Southern California Edison graphic explaining how Smarter Grid Solutions' DERMS technology can increase DER hosting capacity on distribution grids through active network management.
EASE is also tackling integration before DERs are connected, using a system that combines permitting and interconnection processes to avoid the “bottleneck of paperwork,” Linn said. That's a key part of DOE's goal to reduce barriers to DER adoption.
This system assigns each new DER a unique digital ID, with a “self-provisioning” process that connects them to SCE’s control platform, much like a home set-top box can be provisioned by the cable company, he said. “We take all these DERs that are now self-provisioned into our control system, and we bundle them up into services.”
With its first two technology integration and lab test phases complete, SCE is moving into field trials in the Orange County city of Santa Ana, where SCE faces grid constraints. Project partner Kitu Systems, an internet-of-things company centered on energy, is already enlisting customers via a web portal and connecting them with the four DER installers working on the project.
“We’re getting the whole communications piece of it working,” Kitu CEO Rick Kornfeld said. That includes direct utility-to-DER controls, as well as “grouping” devices that are situated behind individual transformers, feeder circuits and substations to respond independently to local events that centralized control platforms can’t act quickly enough to solve. “You may have a very large school with a solar system that’s driving voltage up at the end of the day, and there could be a different feeder connected to a building across the street that has an entirely different problem.”

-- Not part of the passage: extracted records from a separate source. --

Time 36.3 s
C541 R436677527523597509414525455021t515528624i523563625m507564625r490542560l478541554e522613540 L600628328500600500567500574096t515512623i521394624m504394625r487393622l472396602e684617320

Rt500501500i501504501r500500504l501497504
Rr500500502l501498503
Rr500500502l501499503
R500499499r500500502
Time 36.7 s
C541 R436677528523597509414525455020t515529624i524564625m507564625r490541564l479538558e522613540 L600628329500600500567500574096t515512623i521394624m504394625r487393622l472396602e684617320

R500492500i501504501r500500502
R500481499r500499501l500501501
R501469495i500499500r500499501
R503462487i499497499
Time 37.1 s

Beyond utility visibility and control over DERs, the EASE project will examine the prospect of aggregated DERs serving systemwide needs as well as local distribution operator needs, Linn said. “They’re going to run their power system model, and we’re going to emulate all these devices in a lab scenario, being incentivized through price signals [and] what’s going on at the distribution substation level. We’re building the next test environment for the project right now.”

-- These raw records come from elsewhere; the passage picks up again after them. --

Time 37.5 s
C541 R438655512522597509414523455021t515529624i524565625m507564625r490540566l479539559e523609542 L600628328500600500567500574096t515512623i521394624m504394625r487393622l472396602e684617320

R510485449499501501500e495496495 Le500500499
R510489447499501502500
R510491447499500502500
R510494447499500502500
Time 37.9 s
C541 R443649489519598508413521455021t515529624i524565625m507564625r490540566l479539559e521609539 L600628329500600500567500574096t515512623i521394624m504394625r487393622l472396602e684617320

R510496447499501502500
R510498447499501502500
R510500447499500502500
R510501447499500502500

California grid operator CAISO already allows DER aggregations to serve its wholesale energy markets, although the program has had relatively little participation to date. The concept of a distribution system operator market is still in its infancy, though it’s being pursued in states including Hawaii, New York and California. It has some vocal proponents, including former Federal Energy Regulatory Commission chairman Jon Wellinghoff.
SCE is in the initial stages of deploying its overarching DERMS system. Its work on EASE indicates how it’s putting the pieces together to get there. But it and every other utility working toward this goal still have a lot of work ahead, including the challenge of merging the systems that manage DERs at the distribution level with how they can serve the bulk power system and become an integral part of long-range planning.